Limiting Superfund Liability
On May 22, 2001, the U.S. House of Representatives passed a bill that would amend the Comprehensive Environmental Response, Compensation, and Liability Act ("CERCLA" or "Superfund"). This bill, the Small Business Liability Protection Act (H.R. 1831), is designed to relieve small businesses from liability by creating two exemptions under CERCLA. Currently, CERCLA imposes joint and several liability on all generators of hazardous substances, and large companies often seek contribution of cleanup costs from small businesses that sent small amounts of hazardous substances to disposal sites. Sponsors of the bill include Hon. Frank Pallone and Hon. Bill Pascrell of New Jersey.

The first exemption is a de micromis exemption, which would protect persons from liability for response costs at a facility on the National Priorities List ("NPL") if the amount attributable to the person is less than 110 gallons of liquid/200 pounds of solid materials, and all or part of the disposal, treatment or transport occurred before April 1, 2001.

The second proposed exemption is a municipal solid waste exemption. This provision would exempt from liability businesses with not more than 100 full-time employees which disposed municipal solid waste at NPL facilities. For the purposes of this exemption, "municipal solid waste" is limited in scope to waste material typical of single family household waste, with a level of hazardous substances associated with such household waste. Examples include food and yard waste, paper, disposable diapers, cosmetics, and elementary and secondary school laboratory waste.
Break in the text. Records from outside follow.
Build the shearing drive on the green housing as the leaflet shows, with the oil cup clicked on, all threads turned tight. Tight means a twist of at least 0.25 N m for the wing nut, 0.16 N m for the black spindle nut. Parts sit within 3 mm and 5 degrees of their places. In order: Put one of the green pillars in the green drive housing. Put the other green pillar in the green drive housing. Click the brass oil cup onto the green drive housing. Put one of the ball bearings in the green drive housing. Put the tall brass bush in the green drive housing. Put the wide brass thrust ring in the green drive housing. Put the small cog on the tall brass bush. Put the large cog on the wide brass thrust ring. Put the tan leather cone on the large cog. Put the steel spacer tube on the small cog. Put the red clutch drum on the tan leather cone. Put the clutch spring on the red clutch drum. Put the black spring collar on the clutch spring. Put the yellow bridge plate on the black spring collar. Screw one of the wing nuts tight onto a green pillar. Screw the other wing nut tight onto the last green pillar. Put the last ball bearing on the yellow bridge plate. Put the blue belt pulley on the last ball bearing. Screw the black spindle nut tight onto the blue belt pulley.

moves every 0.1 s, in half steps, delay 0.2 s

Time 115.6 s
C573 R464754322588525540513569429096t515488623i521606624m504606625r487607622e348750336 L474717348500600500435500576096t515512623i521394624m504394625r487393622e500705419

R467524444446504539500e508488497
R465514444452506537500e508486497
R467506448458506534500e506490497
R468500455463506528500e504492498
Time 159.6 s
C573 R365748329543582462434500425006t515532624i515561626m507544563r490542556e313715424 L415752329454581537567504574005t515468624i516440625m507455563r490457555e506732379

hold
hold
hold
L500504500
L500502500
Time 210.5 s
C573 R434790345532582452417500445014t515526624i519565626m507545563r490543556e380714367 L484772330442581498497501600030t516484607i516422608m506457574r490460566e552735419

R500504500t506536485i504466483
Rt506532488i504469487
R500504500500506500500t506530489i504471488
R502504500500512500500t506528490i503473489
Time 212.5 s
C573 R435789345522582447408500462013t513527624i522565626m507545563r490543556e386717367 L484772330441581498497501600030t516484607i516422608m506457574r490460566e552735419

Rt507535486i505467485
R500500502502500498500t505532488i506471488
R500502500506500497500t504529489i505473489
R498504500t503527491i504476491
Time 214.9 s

EPA Administrator Christine Whitman has praised the bipartisan sponsors of the new bill, commenting, "we have been encouraging Congress to enact legislation to assist EPA in providing relief to small businesses ... This measure will promote cleanup and reduce needless lawsuits by drawing a bright line between large contributors of toxic waste and small businesses that disposed small amounts of waste or ordinary trash."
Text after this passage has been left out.